Bio Note: If I didn’t write, especially poetry, I’d probably be up for autistic in five languages. A German-born UK national, I now live in Lima, Peru. While my heart occasionally rummages in German, my mouth speaks Spanish, my spirit is playing in English, and I often have to look up a French word in the dictionary.
I have escaped the dark side of the stones where only bugs hide. Slabs of hardness gave no succor, but my frozen fountain gave me water, gravel’s rasping voices sang me to sleep, perhaps that's what it was. You ask where I was born. I say Germany. You think war. You think Jews. You think wunder. I say childhood made from faulty pieces, a puzzle with no satisfactory outcome. Pockmarked playgrounds, dead rabbits, rabble, rubble, revivals, renegades, revelations. When the deluge comes again, I shall open wide, let myself be cleaned.

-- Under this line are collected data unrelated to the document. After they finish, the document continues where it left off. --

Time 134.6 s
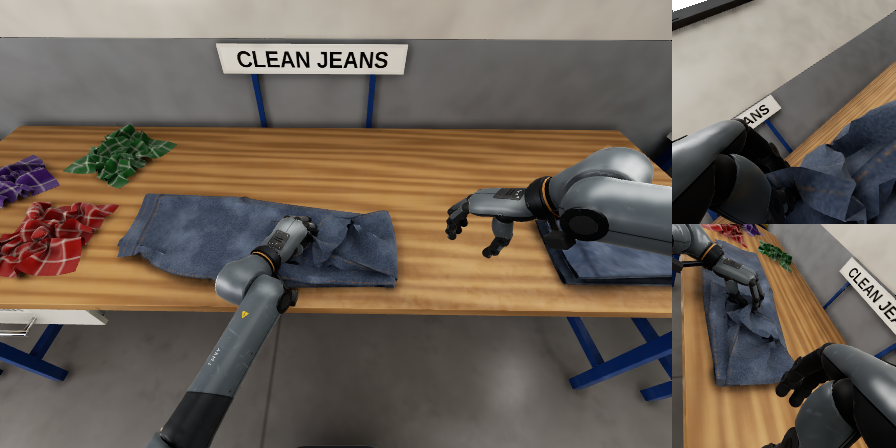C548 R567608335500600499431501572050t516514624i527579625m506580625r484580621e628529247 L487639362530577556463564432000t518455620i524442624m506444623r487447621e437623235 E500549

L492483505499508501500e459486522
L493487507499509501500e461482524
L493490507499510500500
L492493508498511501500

I Have Always Been Afraid of People
No, not of my mother who made me porridge from home-dried wheat ground in the coffee mill, or my brother who made me kites from balsa wood and sandwich paper, grandfather who explained the finer points of mushrooms and the call of the heron, the tail feathers of the king fisher and the beauty of a beaver dam, neither that little old woman with her beret poised coquettishly to one side, her useless left arm on the armrest of the wheelchair who smelled of camphor and all things decaying, or my uncle Ed who was home on leave and let me tie his thick hair with ribbons, but of those who would be my friends when the times were good.